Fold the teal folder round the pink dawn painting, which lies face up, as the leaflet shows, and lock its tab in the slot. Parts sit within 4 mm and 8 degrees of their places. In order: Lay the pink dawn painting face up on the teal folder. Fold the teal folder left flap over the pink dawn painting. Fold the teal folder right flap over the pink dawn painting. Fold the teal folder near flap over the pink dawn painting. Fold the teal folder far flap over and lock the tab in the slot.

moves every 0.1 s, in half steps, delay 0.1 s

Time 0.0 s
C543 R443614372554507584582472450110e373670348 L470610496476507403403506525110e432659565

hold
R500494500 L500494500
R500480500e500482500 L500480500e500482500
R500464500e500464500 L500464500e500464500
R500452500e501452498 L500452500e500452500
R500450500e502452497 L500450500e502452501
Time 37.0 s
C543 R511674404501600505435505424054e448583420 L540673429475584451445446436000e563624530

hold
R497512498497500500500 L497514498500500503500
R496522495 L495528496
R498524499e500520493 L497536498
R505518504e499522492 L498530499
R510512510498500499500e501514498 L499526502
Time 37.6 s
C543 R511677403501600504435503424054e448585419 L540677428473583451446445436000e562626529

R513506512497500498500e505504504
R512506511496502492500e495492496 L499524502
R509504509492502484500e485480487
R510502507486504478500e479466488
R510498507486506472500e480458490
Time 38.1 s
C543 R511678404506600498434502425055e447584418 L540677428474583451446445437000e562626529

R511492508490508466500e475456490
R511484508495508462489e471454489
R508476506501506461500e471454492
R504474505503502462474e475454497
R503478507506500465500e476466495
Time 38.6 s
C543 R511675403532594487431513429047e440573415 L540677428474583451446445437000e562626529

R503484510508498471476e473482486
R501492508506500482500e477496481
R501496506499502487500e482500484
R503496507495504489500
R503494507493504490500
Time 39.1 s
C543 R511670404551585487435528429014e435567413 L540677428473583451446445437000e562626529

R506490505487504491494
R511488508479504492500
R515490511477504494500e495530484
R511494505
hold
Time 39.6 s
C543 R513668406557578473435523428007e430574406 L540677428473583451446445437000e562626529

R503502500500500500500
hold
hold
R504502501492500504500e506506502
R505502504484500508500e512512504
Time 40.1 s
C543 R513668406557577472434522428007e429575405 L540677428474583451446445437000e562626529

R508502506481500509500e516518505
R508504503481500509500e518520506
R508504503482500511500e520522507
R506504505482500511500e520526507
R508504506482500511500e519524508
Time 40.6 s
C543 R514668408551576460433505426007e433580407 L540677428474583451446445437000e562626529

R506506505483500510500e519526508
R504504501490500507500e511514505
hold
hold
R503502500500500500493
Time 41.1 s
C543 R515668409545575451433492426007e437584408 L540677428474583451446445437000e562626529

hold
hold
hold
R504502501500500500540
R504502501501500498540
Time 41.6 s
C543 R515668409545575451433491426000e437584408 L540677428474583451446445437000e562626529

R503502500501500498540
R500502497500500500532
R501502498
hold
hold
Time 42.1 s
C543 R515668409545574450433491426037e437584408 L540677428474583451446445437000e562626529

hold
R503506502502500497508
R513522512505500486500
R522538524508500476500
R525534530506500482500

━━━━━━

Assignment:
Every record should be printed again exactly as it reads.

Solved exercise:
Fold the teal folder round the pink dawn painting, which lies face up, as the leaflet shows, and lock its tab in the slot. Parts sit within 4 mm and 8 degrees of their places. In order: Lay the pink dawn painting face up on the teal folder. Fold the teal folder left flap over the pink dawn painting. Fold the teal folder right flap over the pink dawn painting. Fold the teal folder near flap over the pink dawn painting. Fold the teal folder far flap over and lock the tab in the slot.

moves every 0.1 s, in half steps, delay 0.1 s

Time 0.0 s
C543 R443614372554507584582472450110e373670348 L470610496476507403403506525110e432659565

hold
R500494500 L500494500
R500480500e500482500 L500480500e500482500
R500464500e500464500 L500464500e500464500
R500452500e501452498 L500452500e500452500
R500450500e502452497 L500450500e502452501
Time 37.0 s
C543 R511674404501600505435505424054e448583420 L540673429475584451445446436000e563624530

hold
R497512498497500500500 L497514498500500503500
R496522495 L495528496
R498524499e500520493 L497536498
R505518504e499522492 L498530499
R510512510498500499500e501514498 L499526502
Time 37.6 s
C543 R511677403501600504435503424054e448585419 L540677428473583451446445436000e562626529

R513506512497500498500e505504504
R512506511496502492500e495492496 L499524502
R509504509492502484500e485480487
R510502507486504478500e479466488
R510498507486506472500e480458490
Time 38.1 s
C543 R511678404506600498434502425055e447584418 L540677428474583451446445437000e562626529

R511492508490508466500e475456490
R511484508495508462489e471454489
R508476506501506461500e471454492
R504474505503502462474e475454497
R503478507506500465500e476466495
Time 38.6 s
C543 R511675403532594487431513429047e440573415 L540677428474583451446445437000e562626529

R503484510508498471476e473482486
R501492508506500482500e477496481
R501496506499502487500e482500484
R503496507495504489500
R503494507493504490500
Time 39.1 s
C543 R511670404551585487435528429014e435567413 L540677428473583451446445437000e562626529

R506490505487504491494
R511488508479504492500
R515490511477504494500e495530484
R511494505
hold
Time 39.6 s
C543 R513668406557578473435523428007e430574406 L540677428473583451446445437000e562626529

R503502500500500500500
hold
hold
R504502501492500504500e506506502
R505502504484500508500e512512504
Time 40.1 s
C543 R513668406557577472434522428007e429575405 L540677428474583451446445437000e562626529

R508502506481500509500e516518505
R508504503481500509500e518520506
R508504503482500511500e520522507
R506504505482500511500e520526507
R508504506482500511500e519524508
Time 40.6 s
C543 R514668408551576460433505426007e433580407 L540677428474583451446445437000e562626529

R506506505483500510500e519526508
R504504501490500507500e511514505
hold
hold
R503502500500500500493
Time 41.1 s
C543 R515668409545575451433492426007e437584408 L540677428474583451446445437000e562626529

hold
hold
hold
R504502501500500500540
R504502501501500498540
Time 41.6 s
C543 R515668409545575451433491426000e437584408 L540677428474583451446445437000e562626529

R503502500501500498540
R500502497500500500532
R501502498
hold
hold
Time 42.1 s
C543 R515668409545574450433491426037e437584408 L540677428474583451446445437000e562626529

hold
R503506502502500497508
R513522512505500486500
R522538524508500476500
R525534530506500482500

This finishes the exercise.